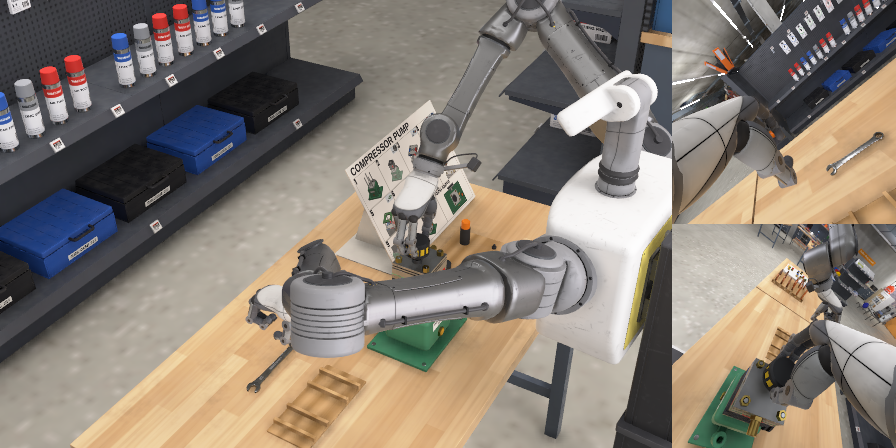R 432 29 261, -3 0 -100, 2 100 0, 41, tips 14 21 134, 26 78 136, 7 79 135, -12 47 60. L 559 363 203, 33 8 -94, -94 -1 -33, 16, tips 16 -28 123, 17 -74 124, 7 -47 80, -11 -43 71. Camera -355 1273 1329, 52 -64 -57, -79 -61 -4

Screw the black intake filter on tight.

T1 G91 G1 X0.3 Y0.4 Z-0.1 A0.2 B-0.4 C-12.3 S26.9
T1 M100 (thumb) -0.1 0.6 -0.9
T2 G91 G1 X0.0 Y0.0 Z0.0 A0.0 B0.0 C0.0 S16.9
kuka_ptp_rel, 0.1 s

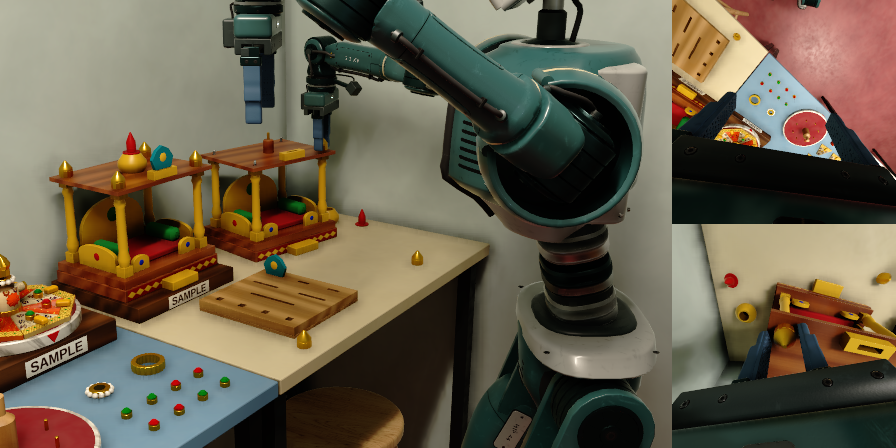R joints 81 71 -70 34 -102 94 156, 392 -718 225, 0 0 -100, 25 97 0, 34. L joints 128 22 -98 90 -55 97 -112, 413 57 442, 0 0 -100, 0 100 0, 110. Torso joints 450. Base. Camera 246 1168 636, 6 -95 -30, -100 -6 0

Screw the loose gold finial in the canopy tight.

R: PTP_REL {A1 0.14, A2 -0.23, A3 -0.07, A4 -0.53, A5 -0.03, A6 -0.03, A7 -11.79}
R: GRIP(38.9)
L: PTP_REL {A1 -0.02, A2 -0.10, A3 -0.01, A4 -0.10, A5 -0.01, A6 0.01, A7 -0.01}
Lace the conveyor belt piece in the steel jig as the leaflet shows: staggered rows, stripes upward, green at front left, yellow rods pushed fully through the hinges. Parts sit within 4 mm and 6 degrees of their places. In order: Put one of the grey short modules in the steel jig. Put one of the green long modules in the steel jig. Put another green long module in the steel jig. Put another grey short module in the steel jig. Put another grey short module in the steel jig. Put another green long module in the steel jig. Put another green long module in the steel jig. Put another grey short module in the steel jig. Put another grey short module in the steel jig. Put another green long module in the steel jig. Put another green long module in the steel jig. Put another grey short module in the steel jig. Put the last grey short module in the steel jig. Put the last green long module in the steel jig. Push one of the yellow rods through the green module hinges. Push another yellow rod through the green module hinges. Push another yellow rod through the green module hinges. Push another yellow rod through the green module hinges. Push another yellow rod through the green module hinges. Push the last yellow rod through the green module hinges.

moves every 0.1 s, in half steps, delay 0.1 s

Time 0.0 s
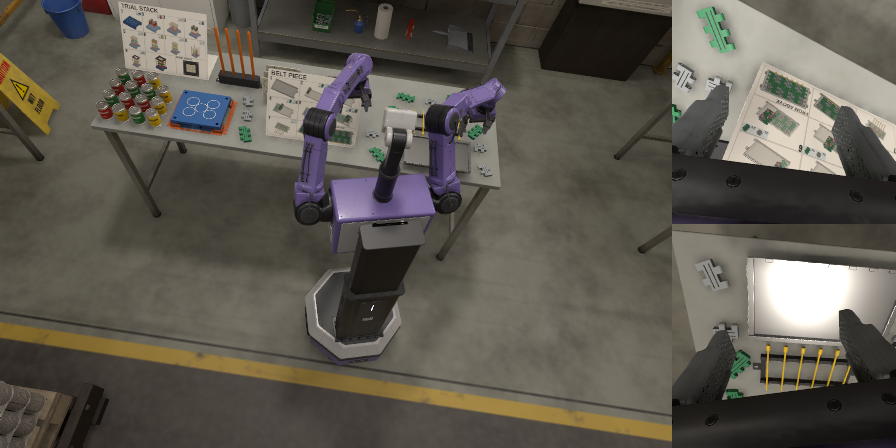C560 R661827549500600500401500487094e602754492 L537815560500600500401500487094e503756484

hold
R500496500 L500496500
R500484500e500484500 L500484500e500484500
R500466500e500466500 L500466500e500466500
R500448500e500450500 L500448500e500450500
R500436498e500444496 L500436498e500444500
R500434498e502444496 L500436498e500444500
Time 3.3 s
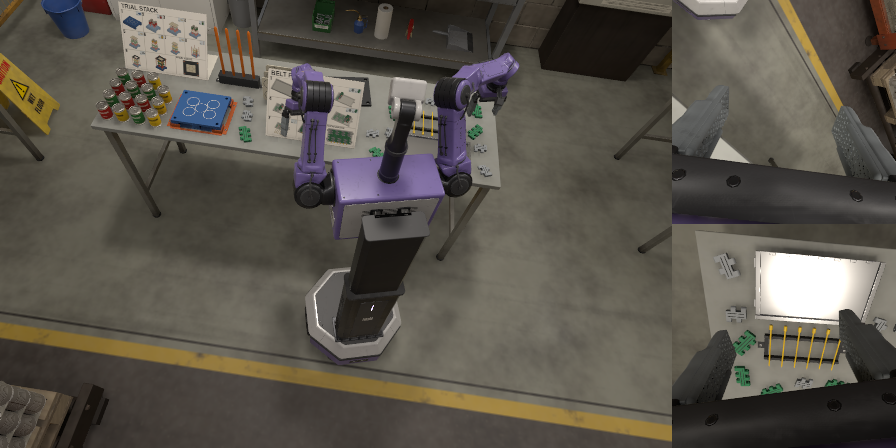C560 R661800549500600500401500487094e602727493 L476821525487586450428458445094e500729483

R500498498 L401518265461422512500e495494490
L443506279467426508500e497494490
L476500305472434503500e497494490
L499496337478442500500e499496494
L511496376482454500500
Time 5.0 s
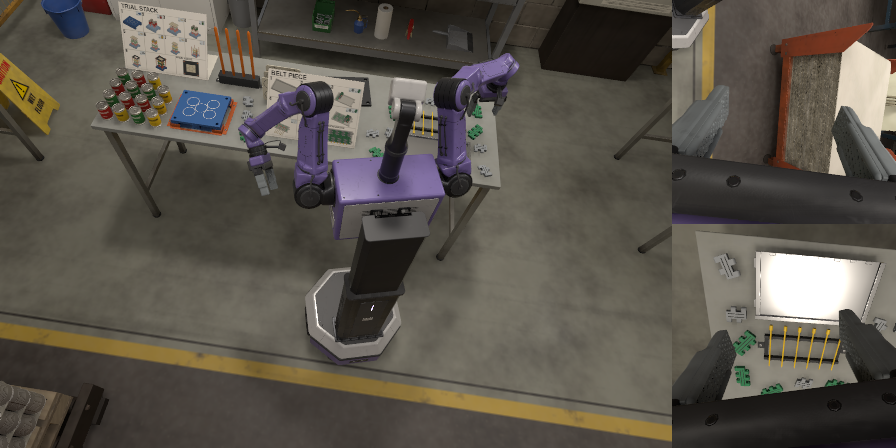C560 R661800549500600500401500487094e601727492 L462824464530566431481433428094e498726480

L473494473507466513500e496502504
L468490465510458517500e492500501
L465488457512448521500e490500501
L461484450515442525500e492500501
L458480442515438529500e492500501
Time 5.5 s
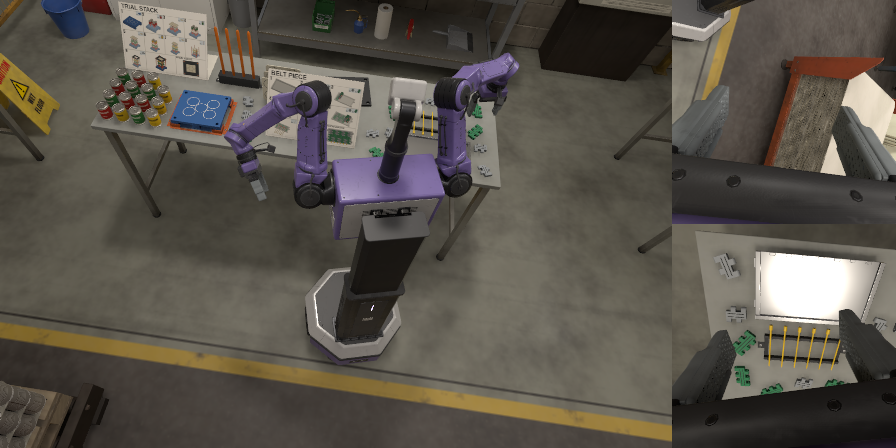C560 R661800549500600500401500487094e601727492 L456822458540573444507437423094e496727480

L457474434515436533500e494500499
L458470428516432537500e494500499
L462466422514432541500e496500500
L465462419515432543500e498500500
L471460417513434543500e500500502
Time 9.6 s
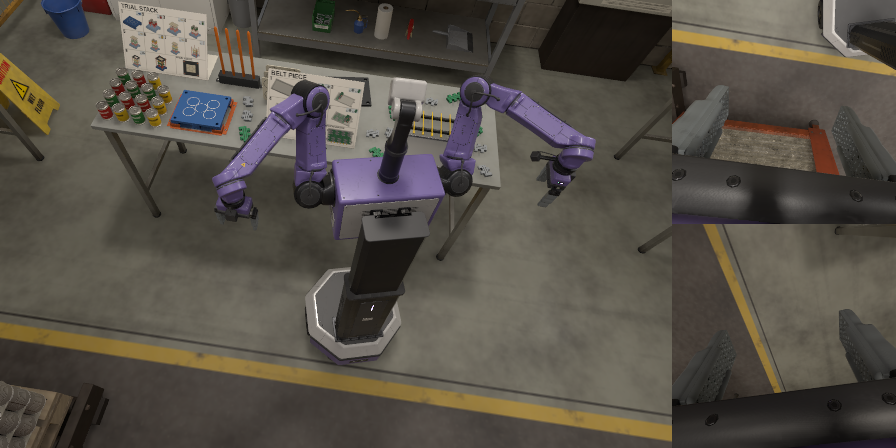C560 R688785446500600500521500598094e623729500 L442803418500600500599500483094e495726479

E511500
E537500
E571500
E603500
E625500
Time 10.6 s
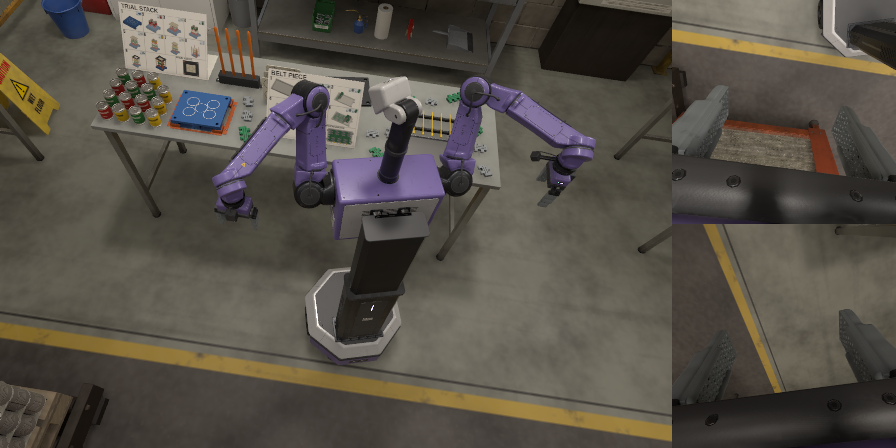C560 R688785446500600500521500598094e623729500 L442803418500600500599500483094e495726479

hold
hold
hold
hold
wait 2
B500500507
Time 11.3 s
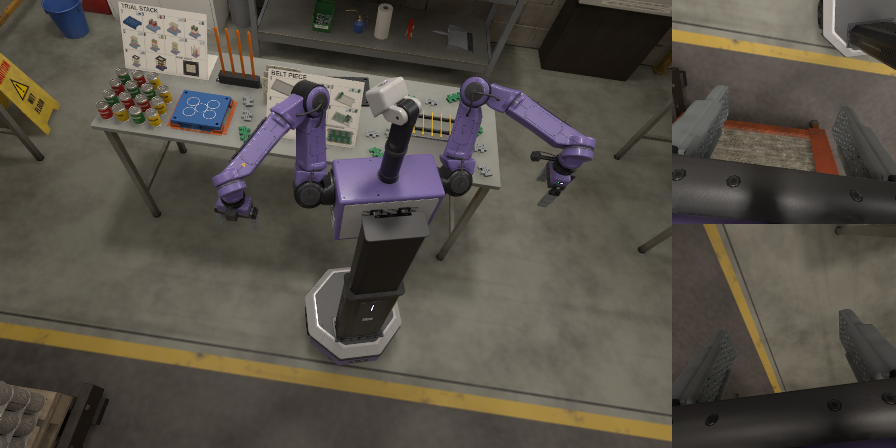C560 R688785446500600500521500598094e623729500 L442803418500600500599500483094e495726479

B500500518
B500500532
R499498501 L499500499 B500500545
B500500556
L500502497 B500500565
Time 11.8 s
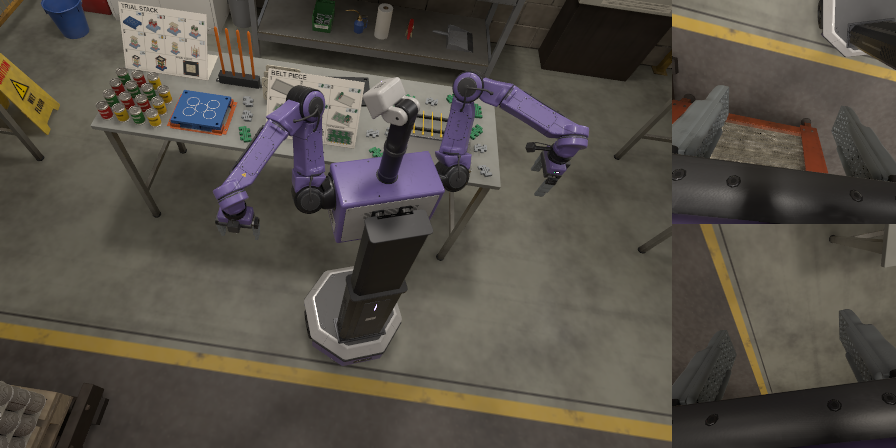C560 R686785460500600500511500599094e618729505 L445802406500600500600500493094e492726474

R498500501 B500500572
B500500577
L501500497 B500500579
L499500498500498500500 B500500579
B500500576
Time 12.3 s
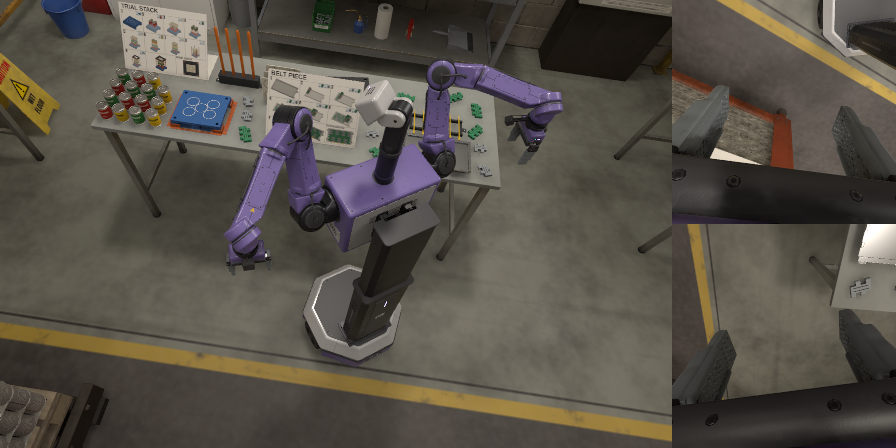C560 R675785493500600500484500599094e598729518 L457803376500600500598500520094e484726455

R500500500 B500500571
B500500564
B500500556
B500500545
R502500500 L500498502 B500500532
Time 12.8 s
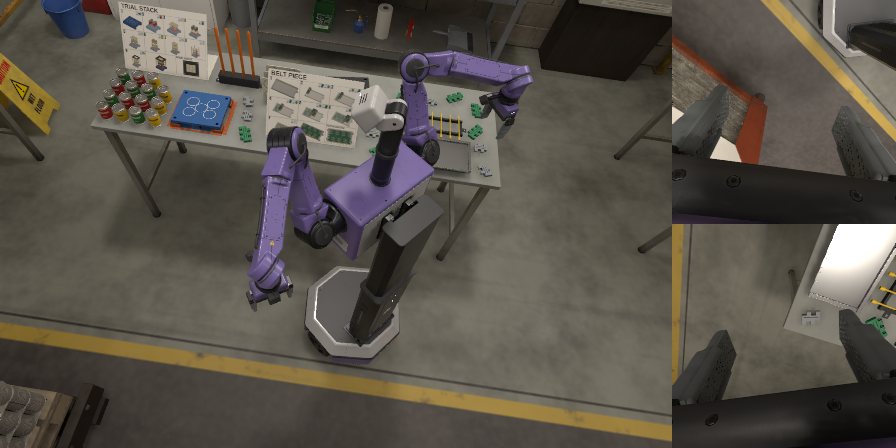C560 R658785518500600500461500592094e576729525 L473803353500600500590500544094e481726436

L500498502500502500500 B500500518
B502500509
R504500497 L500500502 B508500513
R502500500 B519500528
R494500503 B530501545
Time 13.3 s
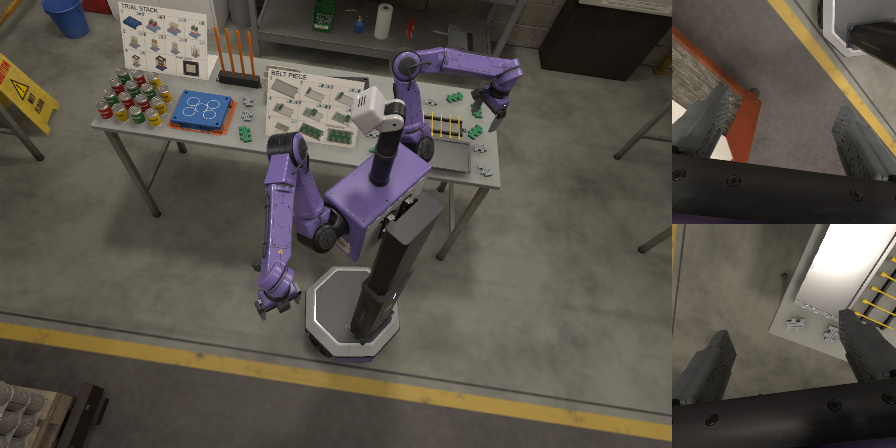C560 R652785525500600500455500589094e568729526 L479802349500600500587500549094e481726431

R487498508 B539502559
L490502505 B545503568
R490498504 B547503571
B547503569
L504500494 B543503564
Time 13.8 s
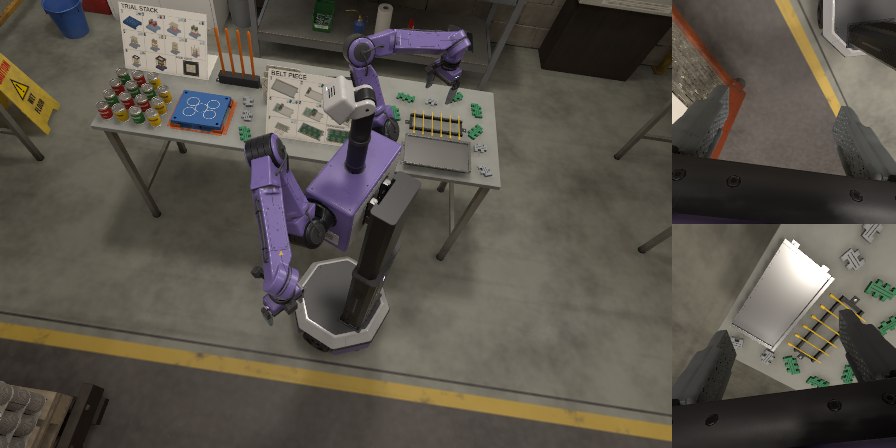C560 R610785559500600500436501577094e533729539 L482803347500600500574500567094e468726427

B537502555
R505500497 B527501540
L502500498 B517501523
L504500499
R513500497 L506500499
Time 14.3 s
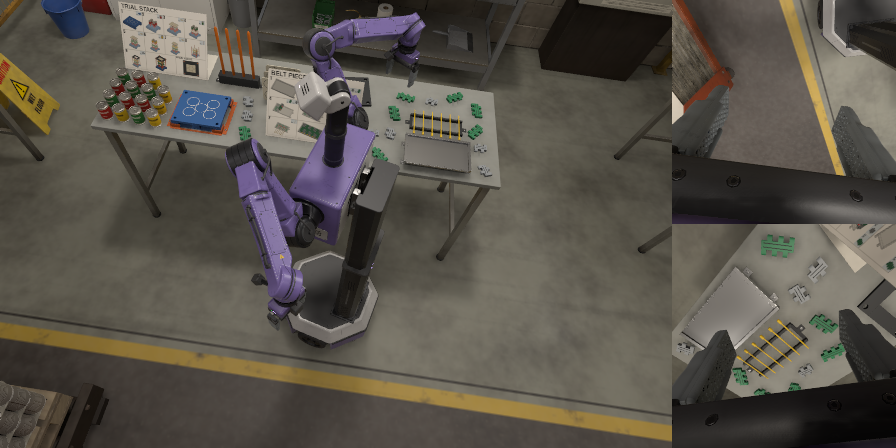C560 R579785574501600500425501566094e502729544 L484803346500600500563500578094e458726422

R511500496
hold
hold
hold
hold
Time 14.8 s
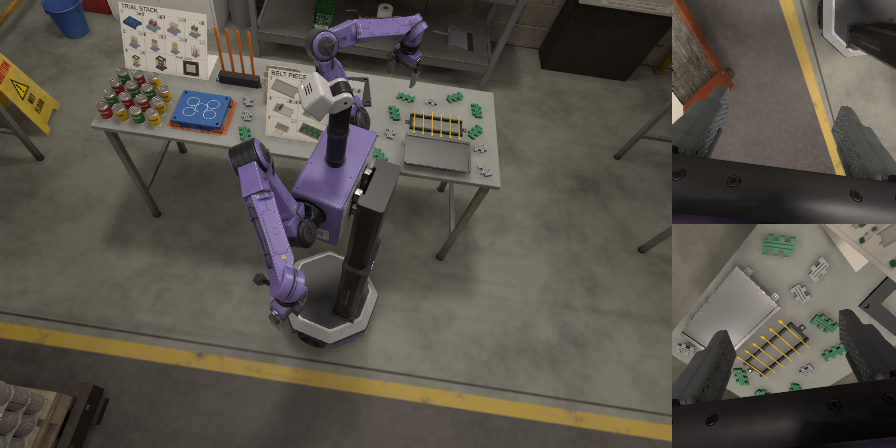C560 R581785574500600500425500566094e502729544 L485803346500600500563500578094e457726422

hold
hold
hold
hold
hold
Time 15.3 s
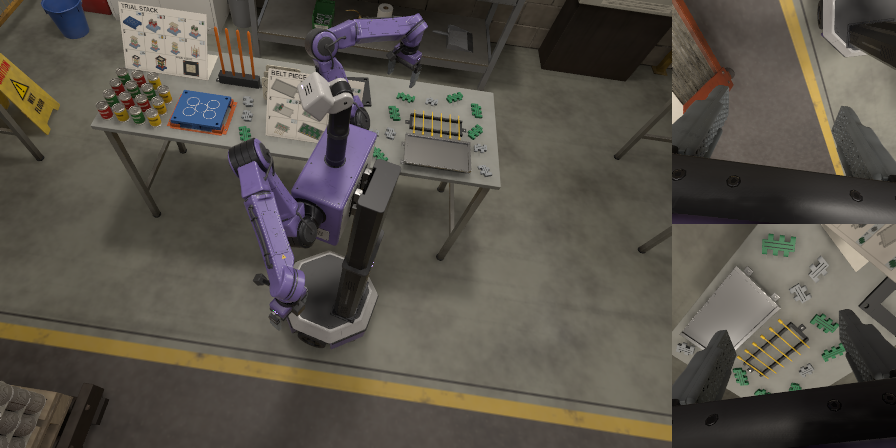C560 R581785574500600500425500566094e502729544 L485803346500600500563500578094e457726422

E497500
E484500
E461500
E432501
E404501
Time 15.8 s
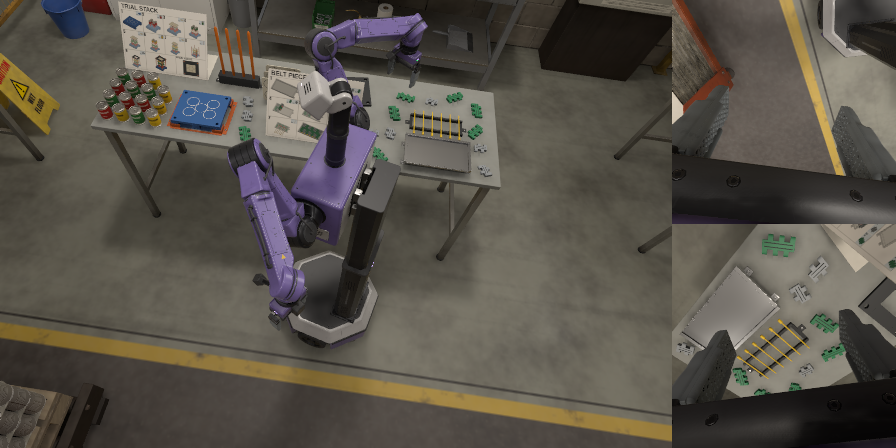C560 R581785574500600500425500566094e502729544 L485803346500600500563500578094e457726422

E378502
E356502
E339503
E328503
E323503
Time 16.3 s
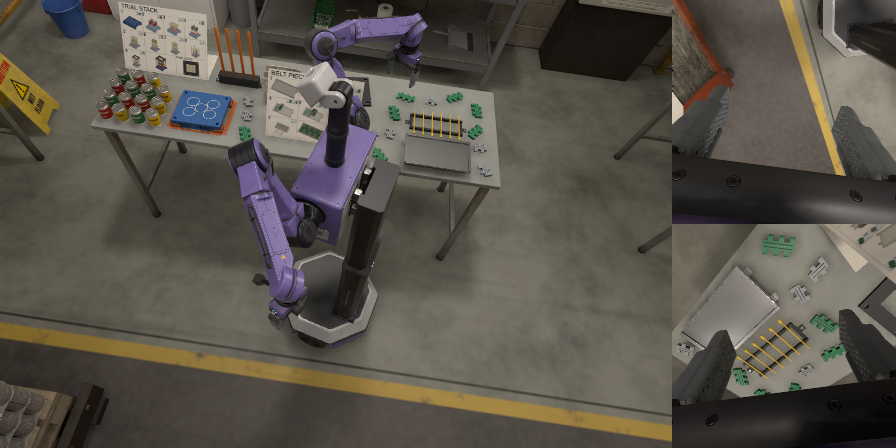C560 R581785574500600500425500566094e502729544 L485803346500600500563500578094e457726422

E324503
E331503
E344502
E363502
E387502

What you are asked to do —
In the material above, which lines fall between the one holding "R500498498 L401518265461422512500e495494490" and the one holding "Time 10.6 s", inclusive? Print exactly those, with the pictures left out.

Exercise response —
R500498498 L401518265461422512500e495494490
L443506279467426508500e497494490
L476500305472434503500e497494490
L499496337478442500500e499496494
L511496376482454500500
Time 5.0 s
C560 R661800549500600500401500487094e601727492 L462824464530566431481433428094e498726480

L473494473507466513500e496502504
L468490465510458517500e492500501
L465488457512448521500e490500501
L461484450515442525500e492500501
L458480442515438529500e492500501
Time 5.5 s
C560 R661800549500600500401500487094e601727492 L456822458540573444507437423094e496727480

L457474434515436533500e494500499
L458470428516432537500e494500499
L462466422514432541500e496500500
L465462419515432543500e498500500
L471460417513434543500e500500502
Time 9.6 s
C560 R688785446500600500521500598094e623729500 L442803418500600500599500483094e495726479

E511500
E537500
E571500
E603500
E625500
Time 10.6 s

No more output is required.